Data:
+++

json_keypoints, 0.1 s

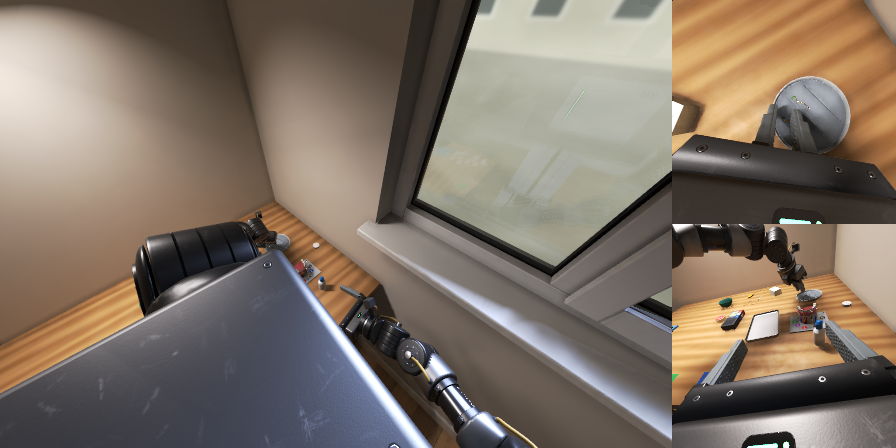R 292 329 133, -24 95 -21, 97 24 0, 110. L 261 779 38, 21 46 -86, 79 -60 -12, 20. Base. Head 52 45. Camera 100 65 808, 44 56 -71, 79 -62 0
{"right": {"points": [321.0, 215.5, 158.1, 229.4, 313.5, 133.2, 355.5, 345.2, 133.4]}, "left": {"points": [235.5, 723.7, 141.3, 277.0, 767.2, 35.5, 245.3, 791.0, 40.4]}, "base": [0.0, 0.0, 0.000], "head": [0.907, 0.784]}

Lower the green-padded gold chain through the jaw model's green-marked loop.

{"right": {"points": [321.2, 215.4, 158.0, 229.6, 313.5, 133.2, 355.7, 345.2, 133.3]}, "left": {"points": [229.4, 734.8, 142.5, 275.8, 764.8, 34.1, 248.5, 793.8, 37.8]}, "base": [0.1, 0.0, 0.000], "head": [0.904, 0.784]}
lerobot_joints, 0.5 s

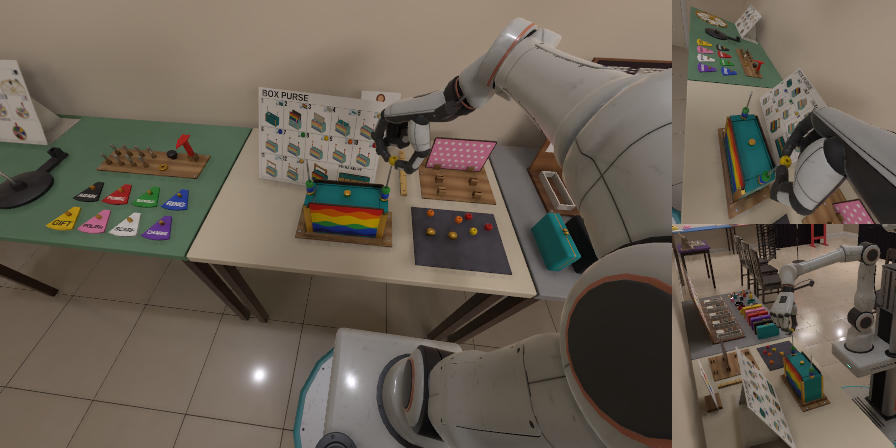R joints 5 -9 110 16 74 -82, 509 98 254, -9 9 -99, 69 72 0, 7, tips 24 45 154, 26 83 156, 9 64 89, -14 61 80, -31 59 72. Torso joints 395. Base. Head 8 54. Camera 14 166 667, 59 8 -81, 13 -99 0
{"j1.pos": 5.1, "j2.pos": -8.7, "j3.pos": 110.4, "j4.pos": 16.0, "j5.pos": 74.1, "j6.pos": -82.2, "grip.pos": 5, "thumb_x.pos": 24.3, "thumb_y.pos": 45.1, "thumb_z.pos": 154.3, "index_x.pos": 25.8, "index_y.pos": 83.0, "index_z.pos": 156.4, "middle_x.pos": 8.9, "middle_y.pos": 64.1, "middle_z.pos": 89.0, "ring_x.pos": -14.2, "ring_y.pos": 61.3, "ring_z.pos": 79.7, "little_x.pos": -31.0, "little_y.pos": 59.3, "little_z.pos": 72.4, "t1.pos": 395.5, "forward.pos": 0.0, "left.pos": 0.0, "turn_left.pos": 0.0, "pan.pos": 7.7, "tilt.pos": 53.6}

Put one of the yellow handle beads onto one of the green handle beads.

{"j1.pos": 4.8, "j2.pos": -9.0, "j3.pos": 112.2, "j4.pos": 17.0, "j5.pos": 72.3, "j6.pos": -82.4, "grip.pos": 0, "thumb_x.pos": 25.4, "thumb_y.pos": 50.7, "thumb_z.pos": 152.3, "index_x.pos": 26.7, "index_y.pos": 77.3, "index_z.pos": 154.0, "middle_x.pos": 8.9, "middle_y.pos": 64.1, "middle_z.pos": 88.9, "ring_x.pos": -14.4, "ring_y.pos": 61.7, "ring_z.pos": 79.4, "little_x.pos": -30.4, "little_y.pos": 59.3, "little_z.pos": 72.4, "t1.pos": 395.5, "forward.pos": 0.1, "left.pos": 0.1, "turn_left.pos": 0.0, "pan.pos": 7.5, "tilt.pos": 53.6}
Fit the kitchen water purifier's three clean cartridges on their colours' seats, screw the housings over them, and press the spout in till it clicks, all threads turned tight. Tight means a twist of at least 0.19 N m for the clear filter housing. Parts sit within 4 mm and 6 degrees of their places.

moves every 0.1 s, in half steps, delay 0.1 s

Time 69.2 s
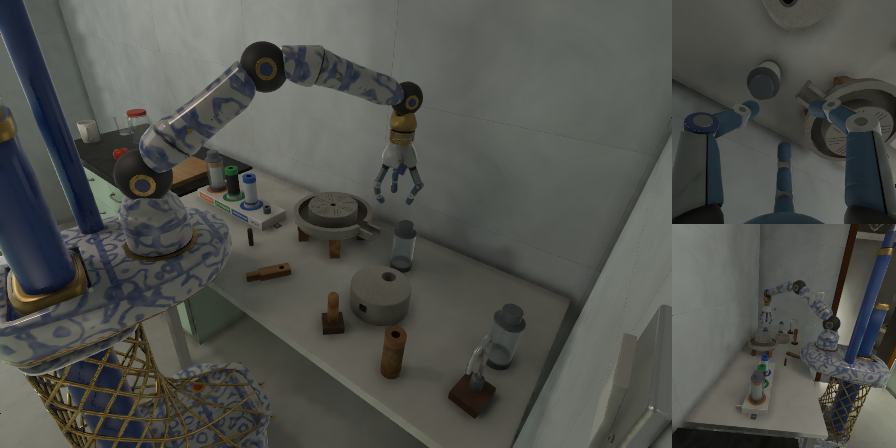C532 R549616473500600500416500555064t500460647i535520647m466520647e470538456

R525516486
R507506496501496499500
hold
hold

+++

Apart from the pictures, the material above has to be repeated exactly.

json_keypoints, 0.1 s

R 292 329 133, -24 95 -21, 97 24 0, 110. L 261 779 38, 21 46 -86, 79 -60 -12, 20. Base. Head 52 45. Camera 100 65 808, 44 56 -71, 79 -62 0
{"right": {"points": [321.0, 215.5, 158.1, 229.4, 313.5, 133.2, 355.5, 345.2, 133.4]}, "left": {"points": [235.5, 723.7, 141.3, 277.0, 767.2, 35.5, 245.3, 791.0, 40.4]}, "base": [0.0, 0.0, 0.000], "head": [0.907, 0.784]}

Lower the green-padded gold chain through the jaw model's green-marked loop.

{"right": {"points": [321.2, 215.4, 158.0, 229.6, 313.5, 133.2, 355.7, 345.2, 133.3]}, "left": {"points": [229.4, 734.8, 142.5, 275.8, 764.8, 34.1, 248.5, 793.8, 37.8]}, "base": [0.1, 0.0, 0.000], "head": [0.904, 0.784]}
lerobot_joints, 0.5 s

R joints 5 -9 110 16 74 -82, 509 98 254, -9 9 -99, 69 72 0, 7, tips 24 45 154, 26 83 156, 9 64 89, -14 61 80, -31 59 72. Torso joints 395. Base. Head 8 54. Camera 14 166 667, 59 8 -81, 13 -99 0
{"j1.pos": 5.1, "j2.pos": -8.7, "j3.pos": 110.4, "j4.pos": 16.0, "j5.pos": 74.1, "j6.pos": -82.2, "grip.pos": 5, "thumb_x.pos": 24.3, "thumb_y.pos": 45.1, "thumb_z.pos": 154.3, "index_x.pos": 25.8, "index_y.pos": 83.0, "index_z.pos": 156.4, "middle_x.pos": 8.9, "middle_y.pos": 64.1, "middle_z.pos": 89.0, "ring_x.pos": -14.2, "ring_y.pos": 61.3, "ring_z.pos": 79.7, "little_x.pos": -31.0, "little_y.pos": 59.3, "little_z.pos": 72.4, "t1.pos": 395.5, "forward.pos": 0.0, "left.pos": 0.0, "turn_left.pos": 0.0, "pan.pos": 7.7, "tilt.pos": 53.6}

Put one of the yellow handle beads onto one of the green handle beads.

{"j1.pos": 4.8, "j2.pos": -9.0, "j3.pos": 112.2, "j4.pos": 17.0, "j5.pos": 72.3, "j6.pos": -82.4, "grip.pos": 0, "thumb_x.pos": 25.4, "thumb_y.pos": 50.7, "thumb_z.pos": 152.3, "index_x.pos": 26.7, "index_y.pos": 77.3, "index_z.pos": 154.0, "middle_x.pos": 8.9, "middle_y.pos": 64.1, "middle_z.pos": 88.9, "ring_x.pos": -14.4, "ring_y.pos": 61.7, "ring_z.pos": 79.4, "little_x.pos": -30.4, "little_y.pos": 59.3, "little_z.pos": 72.4, "t1.pos": 395.5, "forward.pos": 0.1, "left.pos": 0.1, "turn_left.pos": 0.0, "pan.pos": 7.5, "tilt.pos": 53.6}
Fit the kitchen water purifier's three clean cartridges on their colours' seats, screw the housings over them, and press the spout in till it clicks, all threads turned tight. Tight means a twist of at least 0.19 N m for the clear filter housing. Parts sit within 4 mm and 6 degrees of their places.

moves every 0.1 s, in half steps, delay 0.1 s

Time 69.2 s
C532 R549616473500600500416500555064t500460647i535520647m466520647e470538456

R525516486
R507506496501496499500
hold
hold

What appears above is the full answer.